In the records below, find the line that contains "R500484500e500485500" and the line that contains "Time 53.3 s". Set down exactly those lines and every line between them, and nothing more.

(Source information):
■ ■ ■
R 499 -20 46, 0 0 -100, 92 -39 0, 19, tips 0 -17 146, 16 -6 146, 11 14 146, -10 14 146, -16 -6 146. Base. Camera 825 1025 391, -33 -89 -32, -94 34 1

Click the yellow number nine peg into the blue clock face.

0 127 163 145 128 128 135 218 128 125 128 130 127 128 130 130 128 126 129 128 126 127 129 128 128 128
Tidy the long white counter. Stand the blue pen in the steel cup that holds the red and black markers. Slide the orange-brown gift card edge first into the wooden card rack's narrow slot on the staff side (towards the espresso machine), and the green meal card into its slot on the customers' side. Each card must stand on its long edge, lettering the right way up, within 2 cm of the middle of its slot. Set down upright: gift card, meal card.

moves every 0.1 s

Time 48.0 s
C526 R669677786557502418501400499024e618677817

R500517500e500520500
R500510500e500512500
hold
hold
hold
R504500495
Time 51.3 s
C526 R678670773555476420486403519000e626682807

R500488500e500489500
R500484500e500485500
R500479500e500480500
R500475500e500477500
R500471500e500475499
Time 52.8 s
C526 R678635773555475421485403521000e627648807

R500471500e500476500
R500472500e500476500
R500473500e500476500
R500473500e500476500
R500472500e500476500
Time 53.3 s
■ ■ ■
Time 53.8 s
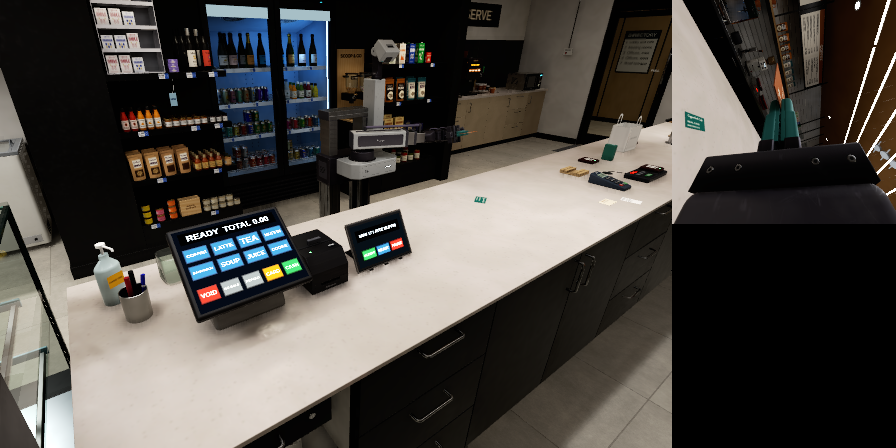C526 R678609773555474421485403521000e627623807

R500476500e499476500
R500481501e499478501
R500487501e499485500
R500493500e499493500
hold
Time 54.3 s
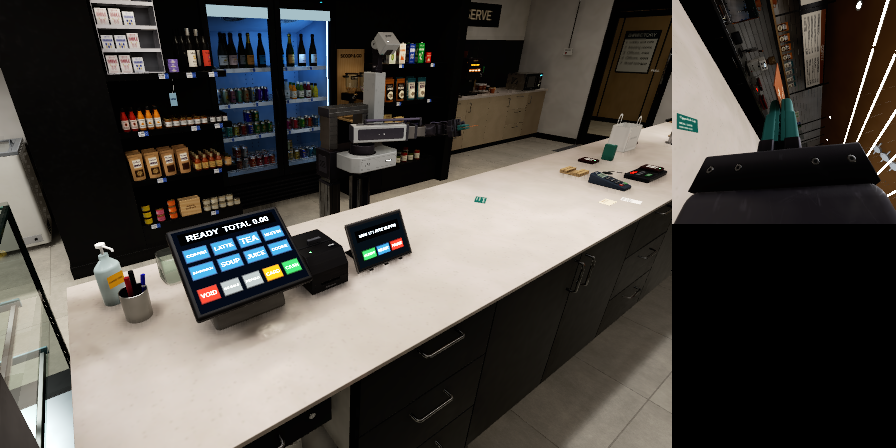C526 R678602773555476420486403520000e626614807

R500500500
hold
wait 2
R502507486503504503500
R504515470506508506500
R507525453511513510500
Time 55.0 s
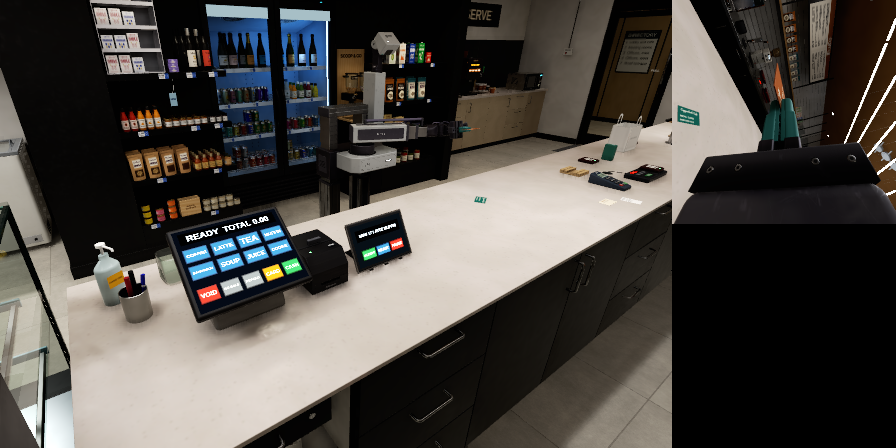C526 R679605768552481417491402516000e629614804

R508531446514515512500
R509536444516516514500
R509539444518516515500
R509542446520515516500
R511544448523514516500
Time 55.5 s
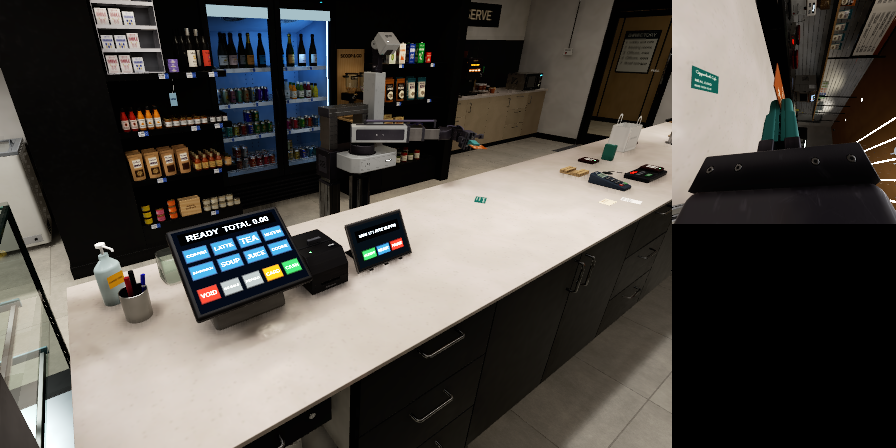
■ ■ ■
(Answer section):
R500484500e500485500
R500479500e500480500
R500475500e500477500
R500471500e500475499
Time 52.8 s
C526 R678635773555475421485403521000e627648807

R500471500e500476500
R500472500e500476500
R500473500e500476500
R500473500e500476500
R500472500e500476500
Time 53.3 s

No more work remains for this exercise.